Using np.histogramdd() generalises to the many-dimensional case. I provide my current solution in the 2D case below, with sample time-series data. I still need to refactor the code to allow for a many-dimensional analysis, based on additional timelags, as the example doesn't yet consider lagged time series $Y - \Delta$, $X-\Delta$ etc.

import numpy as np
import pandas as pd
from itertools import tee, islice, chain
from numpy import ma
import matplotlib.pyplot as plt
from mpl_toolkits.mplot3d import Axes3D


# Function to return midpoints of bins in any dimension
def get_midpoints(hist_bins):
    l_bound, u_bound = tee(hist_bins, 2)
    u_bound = chain(islice(u_bound, 1, None), [None])
    return [(i+j)/2 for i,j in zip(l_bound,u_bound) if j is not None]

# Dummy data
N = 1000
ix = np.arange(N)
sin = np.cos(2*np.pi*ix/float(N/2)).reshape(N,1)
cos = np.sin(2*np.pi*ix/float(N/2)).reshape(N,1)
columns = ['Y','X1']
df = pd.DataFrame(np.hstack((sin,cos)),columns=columns, index=ix)

# Split data into bins according to Sturges formula
y_bins = np.log2(len(df['Y']))+1
x_bins = np.log2(len(df['X1']))+1

# Create 2d histogram
Hist, [by, bx] = np.histogramdd((df['Y'],df['X1']),bins=(y_bins,x_bins), normed=False)

# Get midpoint of bins
midpoints_y = get_midpoints(by)
midpoints_x = get_midpoints(bx)

# Get width of bins
width_y = (np.max(midpoints_y) - np.min(midpoints_y))/len(midpoints_y)
width_x = (np.max(midpoints_x) - np.min(midpoints_y))/len(midpoints_x)
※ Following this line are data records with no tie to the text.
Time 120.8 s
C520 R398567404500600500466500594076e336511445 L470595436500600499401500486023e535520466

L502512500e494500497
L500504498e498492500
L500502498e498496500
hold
# PDF array across bins = area of histogram bin divided by total area (since bins equal size we can just use height)
p_xy = [[ Hist[y][x] for x in range(len(midpoints_x))] for y in range(len(midpoints_y)) ]
pdf = np.array(p_xy)/np.sum(p_xy) 


# Single entropy for each dimension H(X) = -sum(pdf(x) * log(pdf(x)))
H_Y = -np.sum( pdf.sum(axis=0) * ma.log2(pdf.sum(axis=0)).filled(0)) # Use masking to replace log(0) with 0
H_X1 = -np.sum( pdf.sum(axis=1) * ma.log2(pdf.sum(axis=1)).filled(0)) 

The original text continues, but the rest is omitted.